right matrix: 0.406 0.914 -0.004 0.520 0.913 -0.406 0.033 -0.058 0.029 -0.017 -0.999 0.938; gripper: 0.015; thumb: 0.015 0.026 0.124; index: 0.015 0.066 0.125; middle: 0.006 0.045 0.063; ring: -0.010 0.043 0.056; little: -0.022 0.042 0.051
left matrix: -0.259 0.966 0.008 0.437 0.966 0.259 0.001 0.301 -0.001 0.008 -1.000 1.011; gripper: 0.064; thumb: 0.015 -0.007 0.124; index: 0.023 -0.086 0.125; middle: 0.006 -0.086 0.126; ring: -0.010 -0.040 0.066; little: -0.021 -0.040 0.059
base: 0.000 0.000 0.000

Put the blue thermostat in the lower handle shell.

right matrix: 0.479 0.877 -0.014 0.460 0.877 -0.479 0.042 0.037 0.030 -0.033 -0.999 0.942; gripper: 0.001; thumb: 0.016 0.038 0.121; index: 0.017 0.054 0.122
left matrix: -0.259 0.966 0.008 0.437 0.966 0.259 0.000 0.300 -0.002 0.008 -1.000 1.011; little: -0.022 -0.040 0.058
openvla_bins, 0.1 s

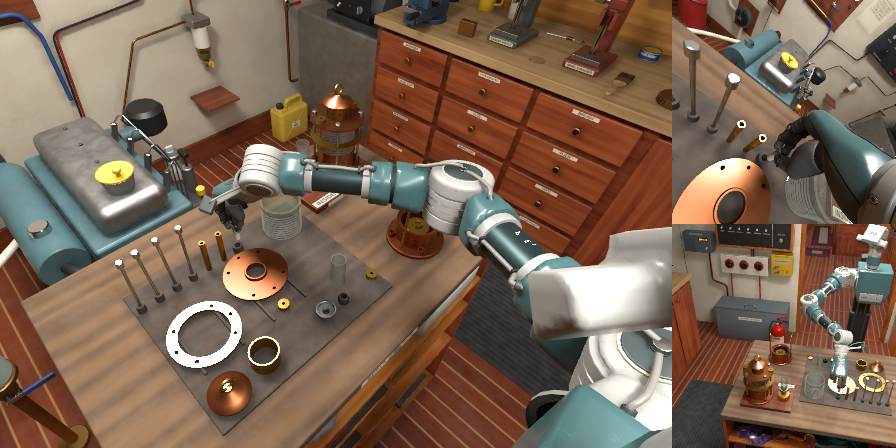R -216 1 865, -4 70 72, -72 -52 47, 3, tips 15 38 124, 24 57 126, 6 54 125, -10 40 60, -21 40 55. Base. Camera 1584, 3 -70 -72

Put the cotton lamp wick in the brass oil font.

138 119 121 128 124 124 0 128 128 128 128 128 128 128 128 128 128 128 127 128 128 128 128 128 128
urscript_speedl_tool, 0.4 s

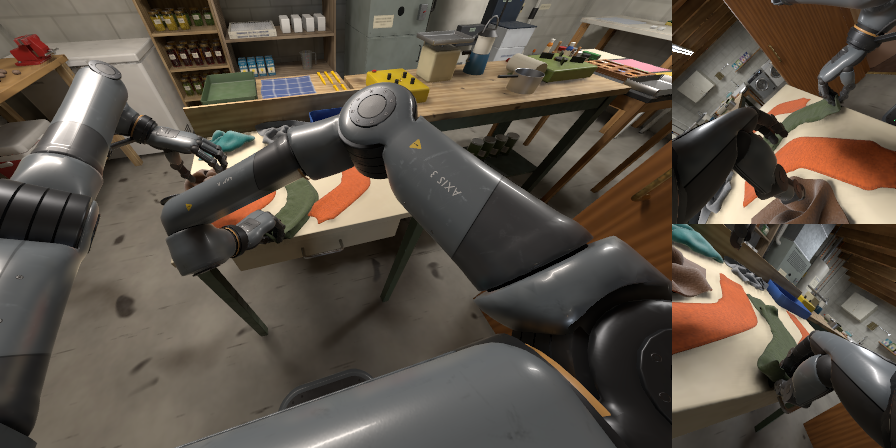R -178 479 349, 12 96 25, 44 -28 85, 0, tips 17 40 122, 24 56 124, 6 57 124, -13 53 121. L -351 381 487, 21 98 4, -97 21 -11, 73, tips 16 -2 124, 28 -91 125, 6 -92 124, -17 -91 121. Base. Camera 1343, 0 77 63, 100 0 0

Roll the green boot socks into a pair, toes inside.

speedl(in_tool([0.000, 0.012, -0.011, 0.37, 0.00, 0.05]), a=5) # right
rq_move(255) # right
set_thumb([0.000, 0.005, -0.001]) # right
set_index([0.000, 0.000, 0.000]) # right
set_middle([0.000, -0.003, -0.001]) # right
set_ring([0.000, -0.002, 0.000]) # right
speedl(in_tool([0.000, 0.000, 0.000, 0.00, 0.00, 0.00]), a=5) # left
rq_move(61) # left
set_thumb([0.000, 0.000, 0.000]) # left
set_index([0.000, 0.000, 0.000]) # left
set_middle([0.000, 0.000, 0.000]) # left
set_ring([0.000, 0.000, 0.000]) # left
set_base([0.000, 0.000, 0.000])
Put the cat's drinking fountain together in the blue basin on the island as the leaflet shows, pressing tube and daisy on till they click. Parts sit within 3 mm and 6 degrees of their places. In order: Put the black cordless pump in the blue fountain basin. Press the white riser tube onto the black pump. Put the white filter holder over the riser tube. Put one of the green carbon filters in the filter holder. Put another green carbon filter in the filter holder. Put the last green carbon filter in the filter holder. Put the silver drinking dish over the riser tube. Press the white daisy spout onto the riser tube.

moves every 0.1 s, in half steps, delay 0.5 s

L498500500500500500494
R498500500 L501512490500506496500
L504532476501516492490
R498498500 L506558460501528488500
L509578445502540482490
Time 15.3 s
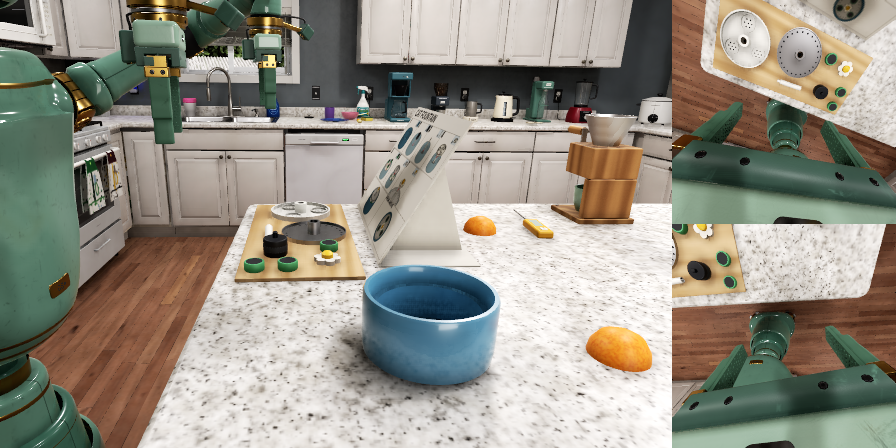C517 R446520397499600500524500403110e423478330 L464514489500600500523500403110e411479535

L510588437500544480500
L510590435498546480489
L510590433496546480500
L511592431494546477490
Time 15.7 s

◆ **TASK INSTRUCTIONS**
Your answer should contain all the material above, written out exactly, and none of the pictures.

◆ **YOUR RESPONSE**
right matrix: 0.406 0.914 -0.004 0.520 0.913 -0.406 0.033 -0.058 0.029 -0.017 -0.999 0.938; gripper: 0.015; thumb: 0.015 0.026 0.124; index: 0.015 0.066 0.125; middle: 0.006 0.045 0.063; ring: -0.010 0.043 0.056; little: -0.022 0.042 0.051
left matrix: -0.259 0.966 0.008 0.437 0.966 0.259 0.001 0.301 -0.001 0.008 -1.000 1.011; gripper: 0.064; thumb: 0.015 -0.007 0.124; index: 0.023 -0.086 0.125; middle: 0.006 -0.086 0.126; ring: -0.010 -0.040 0.066; little: -0.021 -0.040 0.059
base: 0.000 0.000 0.000

Put the blue thermostat in the lower handle shell.

right matrix: 0.479 0.877 -0.014 0.460 0.877 -0.479 0.042 0.037 0.030 -0.033 -0.999 0.942; gripper: 0.001; thumb: 0.016 0.038 0.121; index: 0.017 0.054 0.122
left matrix: -0.259 0.966 0.008 0.437 0.966 0.259 0.000 0.300 -0.002 0.008 -1.000 1.011; little: -0.022 -0.040 0.058
openvla_bins, 0.1 s

R -216 1 865, -4 70 72, -72 -52 47, 3, tips 15 38 124, 24 57 126, 6 54 125, -10 40 60, -21 40 55. Base. Camera 1584, 3 -70 -72

Put the cotton lamp wick in the brass oil font.

138 119 121 128 124 124 0 128 128 128 128 128 128 128 128 128 128 128 127 128 128 128 128 128 128
urscript_speedl_tool, 0.4 s

R -178 479 349, 12 96 25, 44 -28 85, 0, tips 17 40 122, 24 56 124, 6 57 124, -13 53 121. L -351 381 487, 21 98 4, -97 21 -11, 73, tips 16 -2 124, 28 -91 125, 6 -92 124, -17 -91 121. Base. Camera 1343, 0 77 63, 100 0 0

Roll the green boot socks into a pair, toes inside.

speedl(in_tool([0.000, 0.012, -0.011, 0.37, 0.00, 0.05]), a=5) # right
rq_move(255) # right
set_thumb([0.000, 0.005, -0.001]) # right
set_index([0.000, 0.000, 0.000]) # right
set_middle([0.000, -0.003, -0.001]) # right
set_ring([0.000, -0.002, 0.000]) # right
speedl(in_tool([0.000, 0.000, 0.000, 0.00, 0.00, 0.00]), a=5) # left
rq_move(61) # left
set_thumb([0.000, 0.000, 0.000]) # left
set_index([0.000, 0.000, 0.000]) # left
set_middle([0.000, 0.000, 0.000]) # left
set_ring([0.000, 0.000, 0.000]) # left
set_base([0.000, 0.000, 0.000])
Put the cat's drinking fountain together in the blue basin on the island as the leaflet shows, pressing tube and daisy on till they click. Parts sit within 3 mm and 6 degrees of their places. In order: Put the black cordless pump in the blue fountain basin. Press the white riser tube onto the black pump. Put the white filter holder over the riser tube. Put one of the green carbon filters in the filter holder. Put another green carbon filter in the filter holder. Put the last green carbon filter in the filter holder. Put the silver drinking dish over the riser tube. Press the white daisy spout onto the riser tube.

moves every 0.1 s, in half steps, delay 0.5 s

L498500500500500500494
R498500500 L501512490500506496500
L504532476501516492490
R498498500 L506558460501528488500
L509578445502540482490
Time 15.3 s
C517 R446520397499600500524500403110e423478330 L464514489500600500523500403110e411479535

L510588437500544480500
L510590435498546480489
L510590433496546480500
L511592431494546477490
Time 15.7 s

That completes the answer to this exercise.